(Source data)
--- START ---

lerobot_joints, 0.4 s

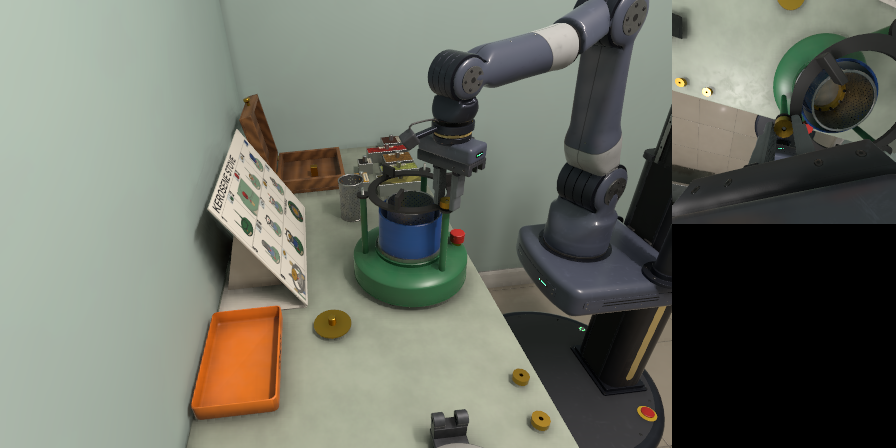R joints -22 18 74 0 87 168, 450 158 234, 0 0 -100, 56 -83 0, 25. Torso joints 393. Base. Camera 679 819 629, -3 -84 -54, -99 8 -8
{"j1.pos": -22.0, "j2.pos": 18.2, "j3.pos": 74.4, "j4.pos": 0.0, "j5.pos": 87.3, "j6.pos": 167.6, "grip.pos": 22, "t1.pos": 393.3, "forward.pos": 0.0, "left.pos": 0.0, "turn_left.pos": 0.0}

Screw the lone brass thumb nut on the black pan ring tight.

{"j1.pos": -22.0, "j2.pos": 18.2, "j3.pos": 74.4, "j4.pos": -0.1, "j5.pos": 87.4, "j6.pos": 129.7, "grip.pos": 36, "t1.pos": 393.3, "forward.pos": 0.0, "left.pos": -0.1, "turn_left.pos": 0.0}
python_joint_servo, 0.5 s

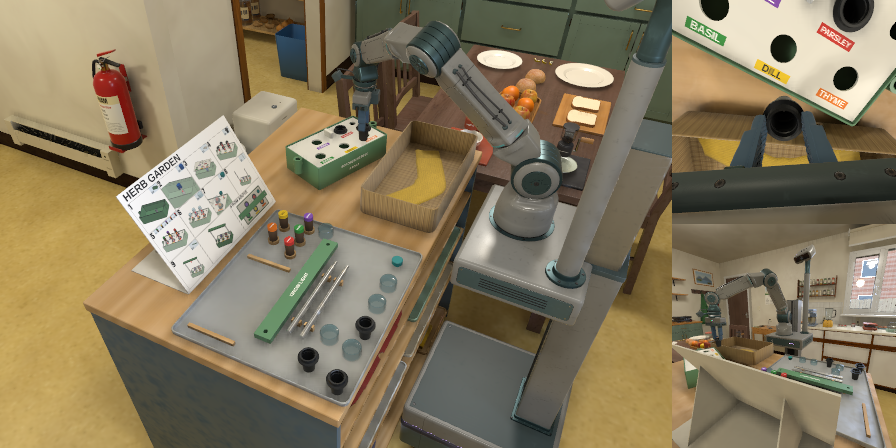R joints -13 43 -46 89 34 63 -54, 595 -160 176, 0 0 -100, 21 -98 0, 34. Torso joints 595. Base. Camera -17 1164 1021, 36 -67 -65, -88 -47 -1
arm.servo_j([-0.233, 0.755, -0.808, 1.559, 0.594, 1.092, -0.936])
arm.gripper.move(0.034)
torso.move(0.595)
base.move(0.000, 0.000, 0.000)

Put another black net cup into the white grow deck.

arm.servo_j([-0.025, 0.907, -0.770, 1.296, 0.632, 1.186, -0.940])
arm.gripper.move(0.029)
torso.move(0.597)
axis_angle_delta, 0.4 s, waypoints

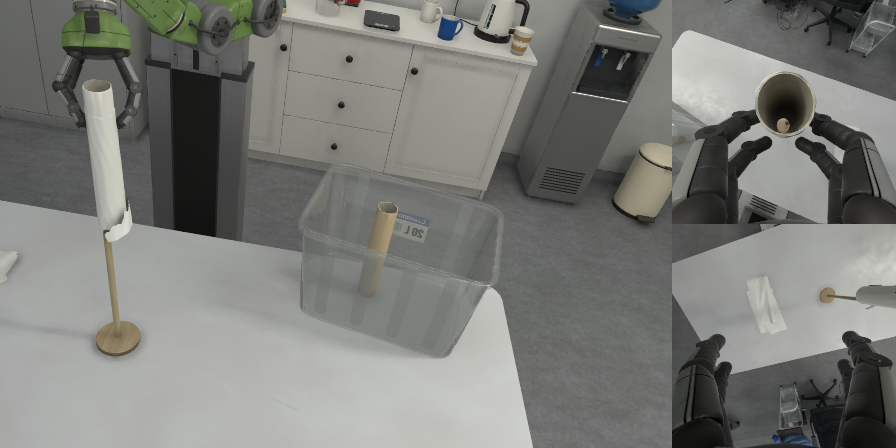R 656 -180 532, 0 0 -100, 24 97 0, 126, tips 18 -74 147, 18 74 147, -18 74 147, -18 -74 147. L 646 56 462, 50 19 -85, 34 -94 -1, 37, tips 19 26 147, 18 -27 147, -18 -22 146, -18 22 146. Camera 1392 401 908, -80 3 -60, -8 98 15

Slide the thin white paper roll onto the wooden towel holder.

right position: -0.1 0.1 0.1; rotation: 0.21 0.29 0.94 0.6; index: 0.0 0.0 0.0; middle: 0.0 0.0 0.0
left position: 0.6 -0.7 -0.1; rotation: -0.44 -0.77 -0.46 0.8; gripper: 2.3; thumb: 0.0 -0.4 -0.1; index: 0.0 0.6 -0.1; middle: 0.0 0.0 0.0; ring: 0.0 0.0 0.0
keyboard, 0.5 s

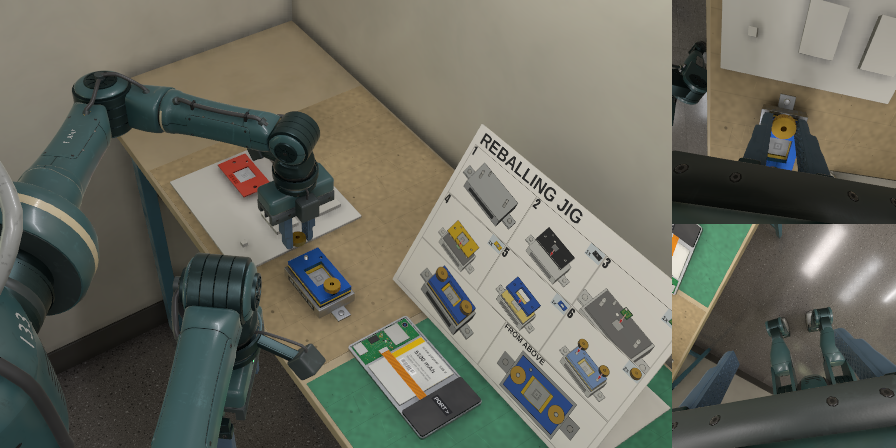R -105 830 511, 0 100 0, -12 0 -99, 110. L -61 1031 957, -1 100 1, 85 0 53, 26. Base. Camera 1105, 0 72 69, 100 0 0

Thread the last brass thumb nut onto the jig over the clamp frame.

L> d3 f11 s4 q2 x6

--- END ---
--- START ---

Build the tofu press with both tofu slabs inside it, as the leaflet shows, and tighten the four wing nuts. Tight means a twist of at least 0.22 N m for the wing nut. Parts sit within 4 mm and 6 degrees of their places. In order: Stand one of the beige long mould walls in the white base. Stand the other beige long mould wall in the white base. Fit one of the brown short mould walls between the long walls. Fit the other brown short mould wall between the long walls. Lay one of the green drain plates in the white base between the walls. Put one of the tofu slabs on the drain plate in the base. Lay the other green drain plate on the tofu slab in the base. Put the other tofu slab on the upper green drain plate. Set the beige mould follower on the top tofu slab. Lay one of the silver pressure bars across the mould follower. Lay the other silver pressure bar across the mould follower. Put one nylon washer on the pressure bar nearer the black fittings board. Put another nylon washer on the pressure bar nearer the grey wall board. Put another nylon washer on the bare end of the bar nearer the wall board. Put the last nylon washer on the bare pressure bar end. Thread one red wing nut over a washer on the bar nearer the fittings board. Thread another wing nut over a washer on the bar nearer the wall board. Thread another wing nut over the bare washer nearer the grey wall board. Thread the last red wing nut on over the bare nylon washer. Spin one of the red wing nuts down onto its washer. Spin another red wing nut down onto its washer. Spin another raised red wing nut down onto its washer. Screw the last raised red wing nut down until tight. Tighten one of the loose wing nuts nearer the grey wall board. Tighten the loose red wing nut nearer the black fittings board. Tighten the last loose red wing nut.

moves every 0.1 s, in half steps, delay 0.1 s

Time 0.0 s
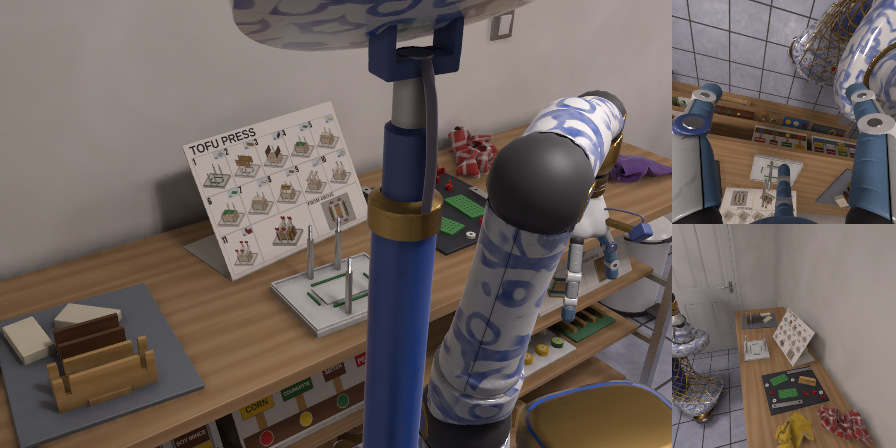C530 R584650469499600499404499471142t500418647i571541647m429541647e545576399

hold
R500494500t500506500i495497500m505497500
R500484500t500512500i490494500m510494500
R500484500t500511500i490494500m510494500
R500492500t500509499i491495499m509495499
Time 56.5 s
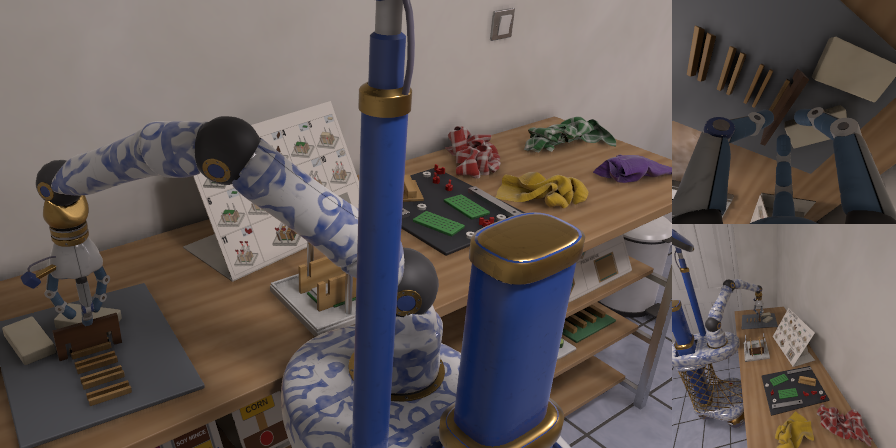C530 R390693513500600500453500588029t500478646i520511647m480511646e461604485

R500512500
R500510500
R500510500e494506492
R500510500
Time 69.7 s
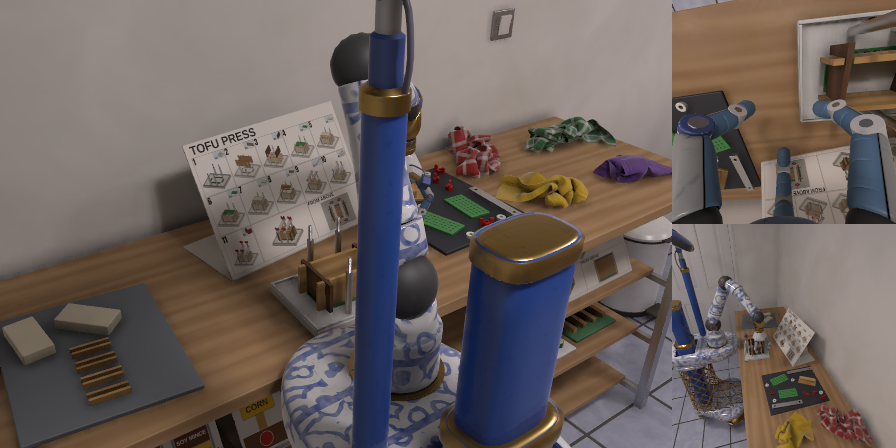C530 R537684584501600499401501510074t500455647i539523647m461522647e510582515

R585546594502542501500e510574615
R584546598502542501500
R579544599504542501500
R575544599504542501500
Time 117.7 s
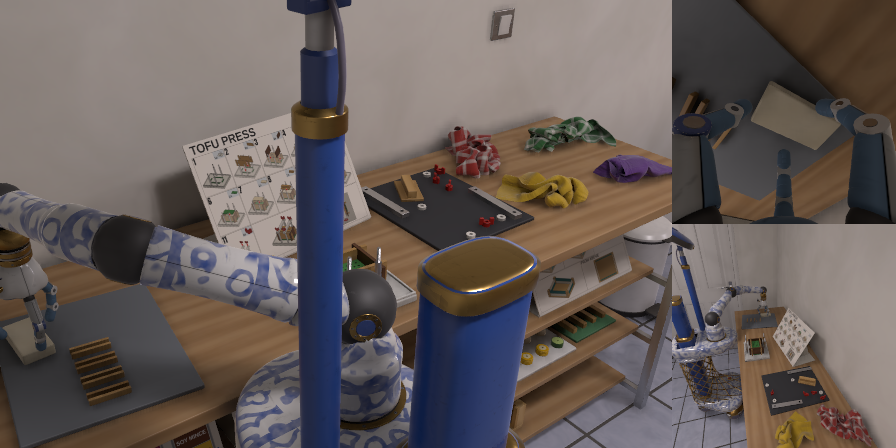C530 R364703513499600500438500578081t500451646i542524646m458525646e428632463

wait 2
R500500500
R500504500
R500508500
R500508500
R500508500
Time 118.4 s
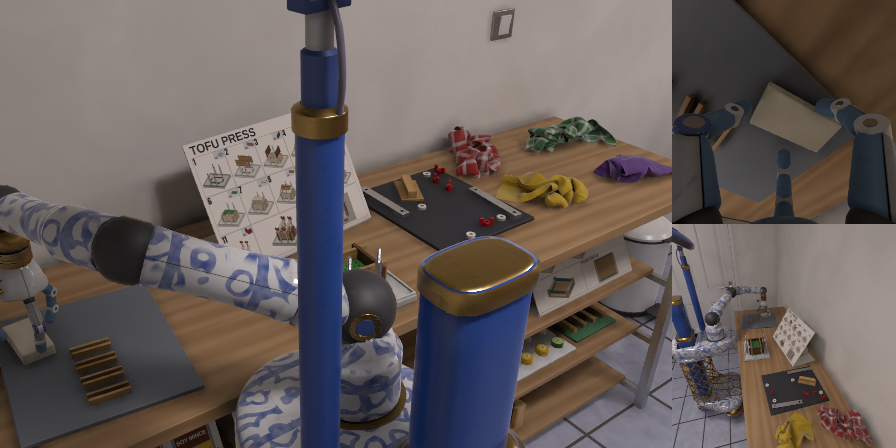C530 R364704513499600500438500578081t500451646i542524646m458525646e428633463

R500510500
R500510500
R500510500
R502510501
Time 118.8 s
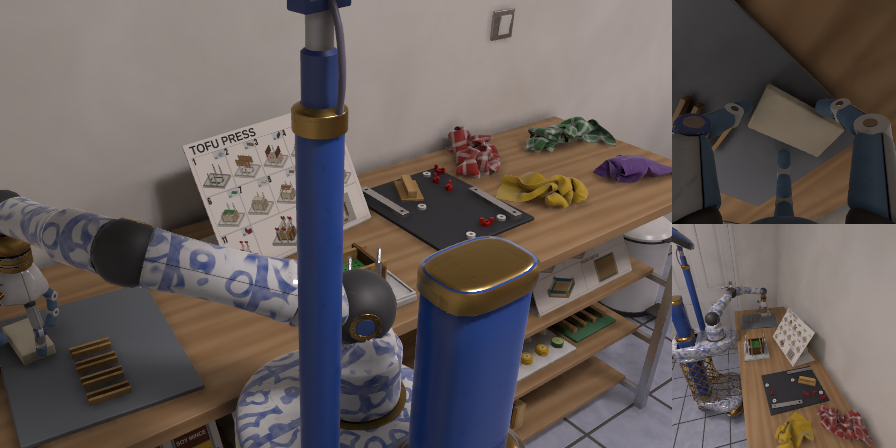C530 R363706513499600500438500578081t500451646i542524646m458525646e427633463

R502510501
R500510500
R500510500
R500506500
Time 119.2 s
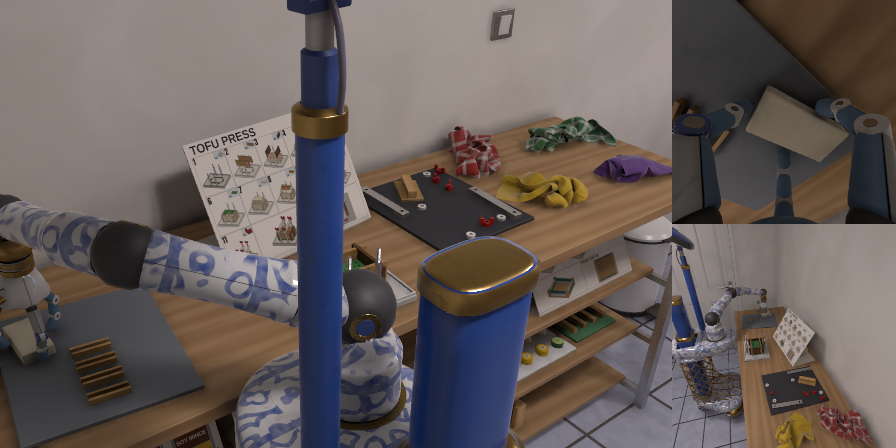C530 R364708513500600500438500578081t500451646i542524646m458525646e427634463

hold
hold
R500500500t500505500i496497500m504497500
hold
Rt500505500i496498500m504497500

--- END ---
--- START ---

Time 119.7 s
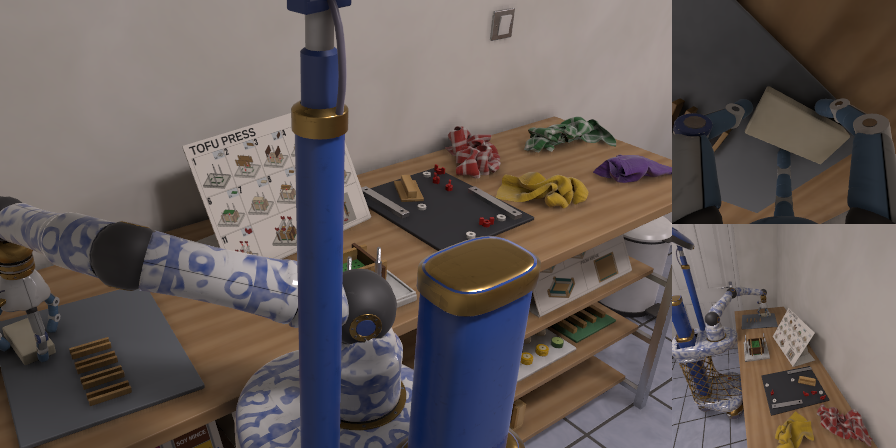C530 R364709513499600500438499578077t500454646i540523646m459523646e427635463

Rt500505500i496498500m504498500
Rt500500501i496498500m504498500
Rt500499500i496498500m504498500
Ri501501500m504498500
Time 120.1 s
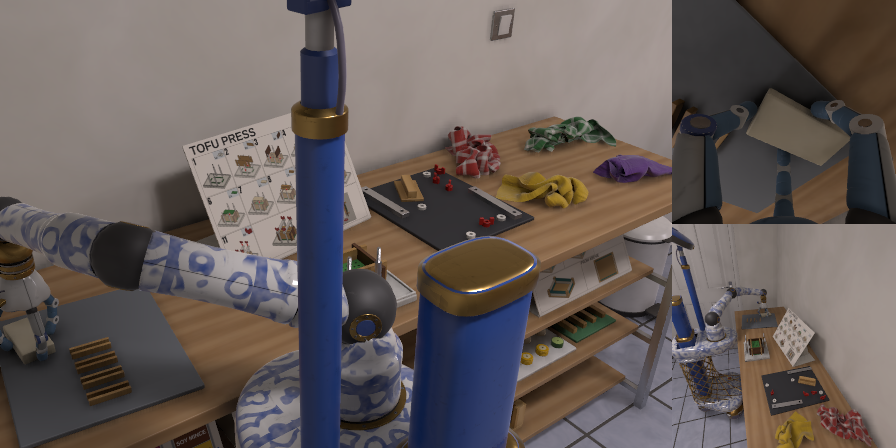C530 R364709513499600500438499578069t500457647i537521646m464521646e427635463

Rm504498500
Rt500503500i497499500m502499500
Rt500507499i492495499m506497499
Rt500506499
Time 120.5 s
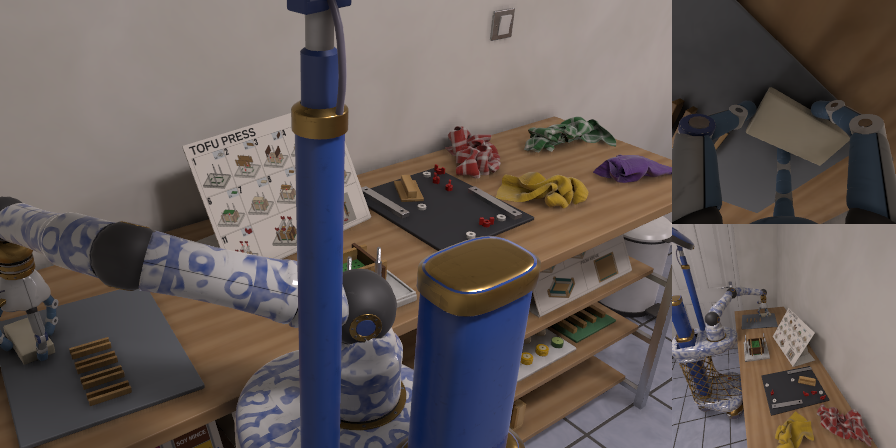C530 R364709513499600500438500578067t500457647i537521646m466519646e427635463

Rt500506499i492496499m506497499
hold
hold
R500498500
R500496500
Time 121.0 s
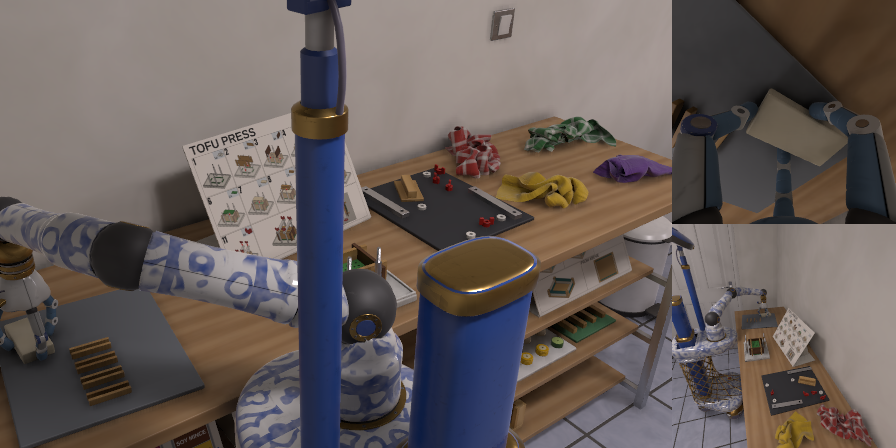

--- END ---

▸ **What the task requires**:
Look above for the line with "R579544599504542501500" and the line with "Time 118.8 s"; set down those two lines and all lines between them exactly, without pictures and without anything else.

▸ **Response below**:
R579544599504542501500
R575544599504542501500
Time 117.7 s
C530 R364703513499600500438500578081t500451646i542524646m458525646e428632463

wait 2
R500500500
R500504500
R500508500
R500508500
R500508500
Time 118.4 s
C530 R364704513499600500438500578081t500451646i542524646m458525646e428633463

R500510500
R500510500
R500510500
R502510501
Time 118.8 s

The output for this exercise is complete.